With my older son it happened later, and with a whole lot more emotional rearranging as this alien identity of mother took me over. I looked at his face just after he was born, and it was that of a beloved stranger. It took a day or two before I truly felt he was mine.

Bonding comes differently for every parent. Some fathers find it difficult to bond at all until the baby responds to them. And for some mothers, the pain of not bonding is entwined with the other dark feelings of post-natal depression.

Specific instances such as disability, or a tricky relationship between the parents can also make it harder for either mother or father to make that everlasting heart connection. As can a difficult birth or prematurity.

“Bonding is surely affected by prematurity – big time,” says Parent24 prematurity expert and midwife Welma Lubbe.  “The pregnancy, birth and normal baby ‘picture’ is disturbed.  Mom can’t hold and cuddle her little one, since there are too many lines, tubes and machines and she is afraid to hurt her little one.  Lengthy separation then leads to bonding becoming more difficult. 

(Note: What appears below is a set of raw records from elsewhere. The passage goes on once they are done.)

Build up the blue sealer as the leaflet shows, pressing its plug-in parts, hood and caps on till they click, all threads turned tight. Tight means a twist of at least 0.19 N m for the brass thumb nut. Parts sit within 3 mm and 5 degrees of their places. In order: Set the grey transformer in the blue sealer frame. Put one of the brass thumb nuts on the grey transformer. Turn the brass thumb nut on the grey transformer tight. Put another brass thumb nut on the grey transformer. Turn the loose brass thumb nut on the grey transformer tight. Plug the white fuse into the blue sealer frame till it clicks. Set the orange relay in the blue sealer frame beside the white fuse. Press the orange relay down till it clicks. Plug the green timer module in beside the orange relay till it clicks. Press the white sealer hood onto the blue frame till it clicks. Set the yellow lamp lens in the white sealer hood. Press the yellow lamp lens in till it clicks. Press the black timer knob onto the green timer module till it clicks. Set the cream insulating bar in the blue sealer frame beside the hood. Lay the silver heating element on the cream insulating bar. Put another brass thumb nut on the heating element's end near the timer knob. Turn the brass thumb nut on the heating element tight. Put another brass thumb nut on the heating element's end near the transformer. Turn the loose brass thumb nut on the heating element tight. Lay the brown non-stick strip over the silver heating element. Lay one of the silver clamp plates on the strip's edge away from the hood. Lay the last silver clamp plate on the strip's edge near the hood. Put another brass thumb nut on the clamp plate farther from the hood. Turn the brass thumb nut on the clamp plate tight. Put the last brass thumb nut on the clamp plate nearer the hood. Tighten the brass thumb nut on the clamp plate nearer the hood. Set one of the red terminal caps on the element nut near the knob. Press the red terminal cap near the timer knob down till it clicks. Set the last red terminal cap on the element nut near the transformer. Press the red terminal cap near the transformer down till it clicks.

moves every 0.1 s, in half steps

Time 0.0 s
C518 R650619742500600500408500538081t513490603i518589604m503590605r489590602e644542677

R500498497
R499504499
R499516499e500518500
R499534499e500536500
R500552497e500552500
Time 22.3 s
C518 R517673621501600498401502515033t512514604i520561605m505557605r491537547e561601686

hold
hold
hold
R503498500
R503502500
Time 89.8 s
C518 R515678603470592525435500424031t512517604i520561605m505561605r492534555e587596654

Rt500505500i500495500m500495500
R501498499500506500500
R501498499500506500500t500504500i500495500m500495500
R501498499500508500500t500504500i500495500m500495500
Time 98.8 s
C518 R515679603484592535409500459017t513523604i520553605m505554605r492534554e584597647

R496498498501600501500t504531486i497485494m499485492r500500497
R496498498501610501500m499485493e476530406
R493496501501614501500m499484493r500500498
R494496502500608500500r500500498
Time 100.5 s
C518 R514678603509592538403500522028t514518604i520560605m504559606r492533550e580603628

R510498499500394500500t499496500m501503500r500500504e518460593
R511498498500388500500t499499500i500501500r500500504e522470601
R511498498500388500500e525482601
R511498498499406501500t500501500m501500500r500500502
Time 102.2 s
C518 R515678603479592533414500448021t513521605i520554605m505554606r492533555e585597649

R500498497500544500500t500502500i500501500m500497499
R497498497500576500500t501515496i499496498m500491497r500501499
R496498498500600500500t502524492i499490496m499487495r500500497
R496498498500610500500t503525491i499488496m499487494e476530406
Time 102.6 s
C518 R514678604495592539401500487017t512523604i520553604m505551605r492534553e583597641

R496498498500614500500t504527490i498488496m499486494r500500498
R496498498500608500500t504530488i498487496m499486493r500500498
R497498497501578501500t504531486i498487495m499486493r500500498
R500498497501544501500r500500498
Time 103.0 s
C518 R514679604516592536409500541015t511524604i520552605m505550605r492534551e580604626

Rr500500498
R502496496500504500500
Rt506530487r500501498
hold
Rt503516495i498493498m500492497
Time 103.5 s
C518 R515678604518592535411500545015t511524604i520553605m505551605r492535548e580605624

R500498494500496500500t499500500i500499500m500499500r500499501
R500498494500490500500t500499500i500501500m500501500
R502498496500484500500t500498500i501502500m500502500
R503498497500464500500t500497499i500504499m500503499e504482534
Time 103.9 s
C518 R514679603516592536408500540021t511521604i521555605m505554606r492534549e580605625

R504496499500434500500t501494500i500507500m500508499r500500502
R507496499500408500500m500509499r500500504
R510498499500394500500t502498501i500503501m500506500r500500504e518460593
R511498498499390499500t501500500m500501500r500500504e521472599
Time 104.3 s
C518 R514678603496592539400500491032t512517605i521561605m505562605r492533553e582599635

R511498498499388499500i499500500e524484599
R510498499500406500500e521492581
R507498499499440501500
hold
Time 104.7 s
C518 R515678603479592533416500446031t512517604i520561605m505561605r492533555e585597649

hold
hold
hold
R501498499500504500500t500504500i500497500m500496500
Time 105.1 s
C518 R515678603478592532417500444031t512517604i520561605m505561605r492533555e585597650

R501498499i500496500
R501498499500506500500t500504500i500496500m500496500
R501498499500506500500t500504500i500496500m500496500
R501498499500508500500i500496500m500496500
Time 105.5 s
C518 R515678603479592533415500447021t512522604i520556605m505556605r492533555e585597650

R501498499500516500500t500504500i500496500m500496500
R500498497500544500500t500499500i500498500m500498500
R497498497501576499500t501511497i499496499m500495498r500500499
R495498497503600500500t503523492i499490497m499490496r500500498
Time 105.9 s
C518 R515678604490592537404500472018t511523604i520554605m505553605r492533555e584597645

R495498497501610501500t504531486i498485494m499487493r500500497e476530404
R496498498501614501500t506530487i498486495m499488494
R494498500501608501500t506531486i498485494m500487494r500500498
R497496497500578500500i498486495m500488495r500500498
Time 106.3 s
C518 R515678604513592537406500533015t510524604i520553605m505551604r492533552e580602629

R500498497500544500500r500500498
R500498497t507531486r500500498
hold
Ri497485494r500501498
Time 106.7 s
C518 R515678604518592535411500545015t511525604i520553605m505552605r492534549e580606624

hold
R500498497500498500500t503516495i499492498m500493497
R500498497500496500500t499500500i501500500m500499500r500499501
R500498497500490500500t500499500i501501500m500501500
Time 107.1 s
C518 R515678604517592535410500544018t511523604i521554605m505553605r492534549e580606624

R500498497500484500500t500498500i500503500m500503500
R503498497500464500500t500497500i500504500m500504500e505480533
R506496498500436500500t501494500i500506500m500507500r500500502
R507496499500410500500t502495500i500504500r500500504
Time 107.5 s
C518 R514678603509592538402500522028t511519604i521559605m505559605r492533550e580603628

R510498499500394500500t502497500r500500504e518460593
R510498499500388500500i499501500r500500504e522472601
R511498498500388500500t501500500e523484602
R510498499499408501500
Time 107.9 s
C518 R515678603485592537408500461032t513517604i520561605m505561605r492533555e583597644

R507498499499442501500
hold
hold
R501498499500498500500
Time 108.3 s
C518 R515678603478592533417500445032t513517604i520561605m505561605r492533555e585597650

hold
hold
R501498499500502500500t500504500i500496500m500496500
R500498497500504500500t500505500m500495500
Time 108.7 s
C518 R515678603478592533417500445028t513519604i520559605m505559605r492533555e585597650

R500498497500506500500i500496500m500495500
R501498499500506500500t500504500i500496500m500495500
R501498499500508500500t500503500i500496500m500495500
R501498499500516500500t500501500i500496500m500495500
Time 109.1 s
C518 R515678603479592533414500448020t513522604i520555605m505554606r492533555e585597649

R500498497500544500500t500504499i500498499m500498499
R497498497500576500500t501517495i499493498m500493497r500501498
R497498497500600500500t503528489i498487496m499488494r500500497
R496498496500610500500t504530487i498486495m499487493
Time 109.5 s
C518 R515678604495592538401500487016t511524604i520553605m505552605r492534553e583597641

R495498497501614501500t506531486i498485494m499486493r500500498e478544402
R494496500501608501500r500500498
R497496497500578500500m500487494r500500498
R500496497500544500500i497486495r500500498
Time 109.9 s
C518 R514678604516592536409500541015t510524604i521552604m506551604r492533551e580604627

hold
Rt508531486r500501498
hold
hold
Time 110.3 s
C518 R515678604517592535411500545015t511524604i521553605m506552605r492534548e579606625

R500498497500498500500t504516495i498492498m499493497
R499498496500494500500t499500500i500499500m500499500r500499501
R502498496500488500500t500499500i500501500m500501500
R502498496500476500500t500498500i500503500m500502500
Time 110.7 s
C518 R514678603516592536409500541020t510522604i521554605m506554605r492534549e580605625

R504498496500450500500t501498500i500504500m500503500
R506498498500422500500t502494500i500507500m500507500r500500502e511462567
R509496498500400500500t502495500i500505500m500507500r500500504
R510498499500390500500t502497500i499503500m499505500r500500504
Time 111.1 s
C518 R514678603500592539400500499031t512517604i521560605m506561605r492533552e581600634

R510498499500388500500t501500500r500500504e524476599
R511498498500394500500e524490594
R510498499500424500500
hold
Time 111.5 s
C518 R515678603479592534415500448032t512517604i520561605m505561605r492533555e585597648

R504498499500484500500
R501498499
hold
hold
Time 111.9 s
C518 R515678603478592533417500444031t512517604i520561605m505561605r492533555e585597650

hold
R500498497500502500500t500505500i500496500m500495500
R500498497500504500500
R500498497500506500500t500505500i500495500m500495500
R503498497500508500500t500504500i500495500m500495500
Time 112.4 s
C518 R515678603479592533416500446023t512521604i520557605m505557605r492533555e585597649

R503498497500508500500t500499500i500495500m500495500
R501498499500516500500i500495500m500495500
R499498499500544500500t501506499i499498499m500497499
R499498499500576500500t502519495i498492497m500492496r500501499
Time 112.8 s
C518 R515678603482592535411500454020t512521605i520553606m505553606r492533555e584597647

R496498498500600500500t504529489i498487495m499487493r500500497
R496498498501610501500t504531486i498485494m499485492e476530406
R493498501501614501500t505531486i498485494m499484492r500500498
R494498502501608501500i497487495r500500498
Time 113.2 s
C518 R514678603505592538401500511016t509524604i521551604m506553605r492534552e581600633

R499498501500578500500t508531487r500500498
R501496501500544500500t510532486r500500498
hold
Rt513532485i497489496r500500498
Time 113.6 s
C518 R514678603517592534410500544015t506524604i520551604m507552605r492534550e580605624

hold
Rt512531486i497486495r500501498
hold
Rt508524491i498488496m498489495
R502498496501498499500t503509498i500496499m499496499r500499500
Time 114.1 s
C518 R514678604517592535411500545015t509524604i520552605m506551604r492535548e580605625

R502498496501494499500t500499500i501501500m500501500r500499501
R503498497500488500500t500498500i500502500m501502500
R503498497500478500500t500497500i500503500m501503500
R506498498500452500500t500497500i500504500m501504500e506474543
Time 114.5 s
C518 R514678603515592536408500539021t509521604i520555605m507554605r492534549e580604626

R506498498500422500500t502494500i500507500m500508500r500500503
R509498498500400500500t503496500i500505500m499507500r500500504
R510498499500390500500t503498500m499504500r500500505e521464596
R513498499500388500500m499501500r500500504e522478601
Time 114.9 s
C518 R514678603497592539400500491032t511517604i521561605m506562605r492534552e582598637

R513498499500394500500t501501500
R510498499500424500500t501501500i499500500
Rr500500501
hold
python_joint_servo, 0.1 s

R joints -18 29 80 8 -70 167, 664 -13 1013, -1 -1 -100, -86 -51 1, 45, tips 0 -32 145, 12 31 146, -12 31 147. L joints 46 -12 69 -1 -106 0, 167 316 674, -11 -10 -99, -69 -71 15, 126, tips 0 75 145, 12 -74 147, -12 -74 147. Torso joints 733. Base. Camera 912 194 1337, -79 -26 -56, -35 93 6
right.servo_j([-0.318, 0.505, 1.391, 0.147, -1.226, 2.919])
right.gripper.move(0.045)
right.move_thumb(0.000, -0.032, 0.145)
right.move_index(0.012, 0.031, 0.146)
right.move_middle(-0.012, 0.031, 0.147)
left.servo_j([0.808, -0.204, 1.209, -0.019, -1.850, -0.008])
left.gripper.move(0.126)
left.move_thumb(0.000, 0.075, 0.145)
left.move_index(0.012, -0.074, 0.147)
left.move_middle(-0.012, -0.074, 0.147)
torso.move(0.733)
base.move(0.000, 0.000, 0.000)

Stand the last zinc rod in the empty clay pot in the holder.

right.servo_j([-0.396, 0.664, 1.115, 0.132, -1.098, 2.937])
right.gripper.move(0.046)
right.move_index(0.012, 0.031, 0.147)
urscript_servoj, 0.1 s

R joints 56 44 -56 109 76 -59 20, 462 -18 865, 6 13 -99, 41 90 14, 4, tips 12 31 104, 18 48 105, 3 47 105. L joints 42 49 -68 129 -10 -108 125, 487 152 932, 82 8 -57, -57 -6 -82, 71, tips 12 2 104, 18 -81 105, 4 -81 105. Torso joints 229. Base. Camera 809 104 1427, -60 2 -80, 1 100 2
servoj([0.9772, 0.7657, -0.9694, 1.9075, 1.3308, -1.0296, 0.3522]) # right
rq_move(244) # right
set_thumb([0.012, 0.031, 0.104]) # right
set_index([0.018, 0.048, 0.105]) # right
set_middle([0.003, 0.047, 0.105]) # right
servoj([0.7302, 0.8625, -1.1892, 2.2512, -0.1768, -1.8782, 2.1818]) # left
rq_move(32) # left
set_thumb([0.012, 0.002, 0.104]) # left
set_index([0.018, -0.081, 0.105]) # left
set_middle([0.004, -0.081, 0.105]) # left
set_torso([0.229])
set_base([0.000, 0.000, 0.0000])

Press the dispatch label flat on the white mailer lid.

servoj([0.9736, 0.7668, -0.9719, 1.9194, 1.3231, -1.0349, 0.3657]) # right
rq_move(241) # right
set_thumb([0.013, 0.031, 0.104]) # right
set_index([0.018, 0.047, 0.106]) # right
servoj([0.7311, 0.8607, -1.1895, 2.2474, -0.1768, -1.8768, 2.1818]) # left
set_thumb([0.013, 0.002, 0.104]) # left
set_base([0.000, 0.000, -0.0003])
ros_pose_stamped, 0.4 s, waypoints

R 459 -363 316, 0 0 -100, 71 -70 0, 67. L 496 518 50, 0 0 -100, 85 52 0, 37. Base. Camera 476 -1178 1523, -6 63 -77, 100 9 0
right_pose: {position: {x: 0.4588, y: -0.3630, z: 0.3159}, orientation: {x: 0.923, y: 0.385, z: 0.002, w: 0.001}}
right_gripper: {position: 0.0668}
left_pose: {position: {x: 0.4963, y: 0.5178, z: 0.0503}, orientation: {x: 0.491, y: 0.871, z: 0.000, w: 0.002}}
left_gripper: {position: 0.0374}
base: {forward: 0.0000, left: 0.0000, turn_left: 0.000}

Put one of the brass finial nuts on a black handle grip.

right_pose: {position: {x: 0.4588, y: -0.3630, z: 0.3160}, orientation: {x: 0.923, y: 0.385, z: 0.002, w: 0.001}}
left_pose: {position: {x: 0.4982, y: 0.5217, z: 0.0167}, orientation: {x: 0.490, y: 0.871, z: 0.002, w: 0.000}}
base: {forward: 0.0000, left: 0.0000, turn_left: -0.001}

“Early termination of the pregnancy leads to parents not being able to prepare mentally for parenthood, thus influencing bonding.  Medical conditions, and later problems such as feeding problems, sensory problems, can also lead to problems with bonding.”

These specific problems can be assisted by practising kangaroo mother care and other activities to improve the bond.

For the rest of us, though, bonding is something we can work on consciously. “You can bond, nurture and start loving your baby from the moment you know you’re pregnant,” says Dr Miriam Stoppard in her book Bonding with your Bump. She recommends simple but effective techniques like talking to the baby and rubbing the bump to help you make the transition to becoming a family.

Did you find it difficult to form a bond with your baby? When did you first feel that connection?